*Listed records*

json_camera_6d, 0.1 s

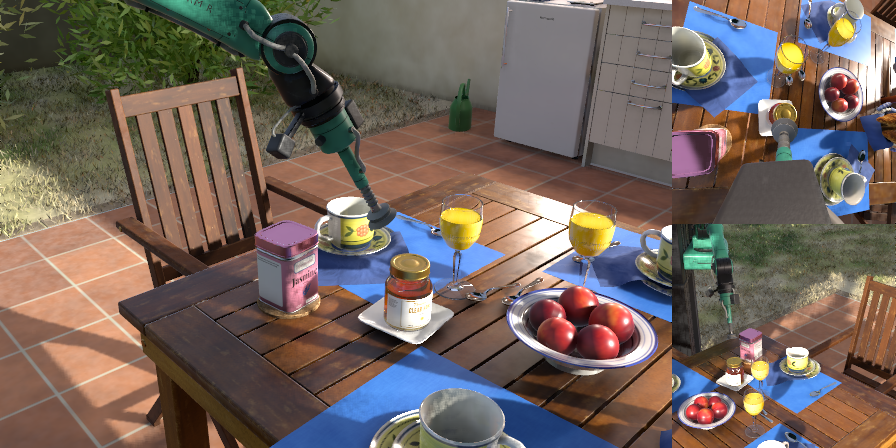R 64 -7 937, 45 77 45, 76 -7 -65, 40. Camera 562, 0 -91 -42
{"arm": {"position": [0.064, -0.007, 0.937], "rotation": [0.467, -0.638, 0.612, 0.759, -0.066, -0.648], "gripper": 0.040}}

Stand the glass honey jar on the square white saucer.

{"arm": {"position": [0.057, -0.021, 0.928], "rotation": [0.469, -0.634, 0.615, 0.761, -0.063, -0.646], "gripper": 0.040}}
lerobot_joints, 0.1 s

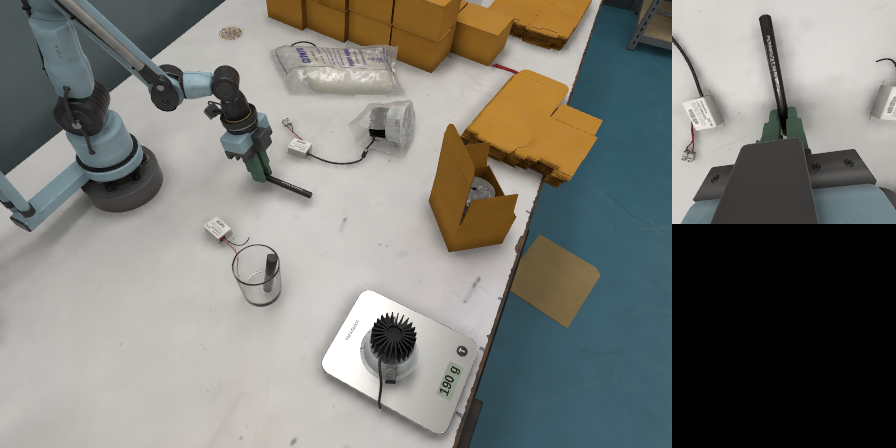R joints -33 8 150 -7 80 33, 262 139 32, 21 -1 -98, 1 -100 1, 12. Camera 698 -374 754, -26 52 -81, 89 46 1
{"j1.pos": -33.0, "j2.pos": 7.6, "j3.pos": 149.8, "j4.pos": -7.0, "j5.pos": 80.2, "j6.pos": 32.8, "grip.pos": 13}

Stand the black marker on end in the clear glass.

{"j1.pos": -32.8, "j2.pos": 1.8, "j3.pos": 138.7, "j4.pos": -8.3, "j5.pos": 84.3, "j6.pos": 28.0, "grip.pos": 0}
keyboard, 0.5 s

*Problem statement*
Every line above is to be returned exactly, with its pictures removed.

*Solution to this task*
json_camera_6d, 0.1 s

R 64 -7 937, 45 77 45, 76 -7 -65, 40. Camera 562, 0 -91 -42
{"arm": {"position": [0.064, -0.007, 0.937], "rotation": [0.467, -0.638, 0.612, 0.759, -0.066, -0.648], "gripper": 0.040}}

Stand the glass honey jar on the square white saucer.

{"arm": {"position": [0.057, -0.021, 0.928], "rotation": [0.469, -0.634, 0.615, 0.761, -0.063, -0.646], "gripper": 0.040}}
lerobot_joints, 0.1 s

R joints -33 8 150 -7 80 33, 262 139 32, 21 -1 -98, 1 -100 1, 12. Camera 698 -374 754, -26 52 -81, 89 46 1
{"j1.pos": -33.0, "j2.pos": 7.6, "j3.pos": 149.8, "j4.pos": -7.0, "j5.pos": 80.2, "j6.pos": 32.8, "grip.pos": 13}

Stand the black marker on end in the clear glass.

{"j1.pos": -32.8, "j2.pos": 1.8, "j3.pos": 138.7, "j4.pos": -8.3, "j5.pos": 84.3, "j6.pos": 28.0, "grip.pos": 0}
keyboard, 0.5 s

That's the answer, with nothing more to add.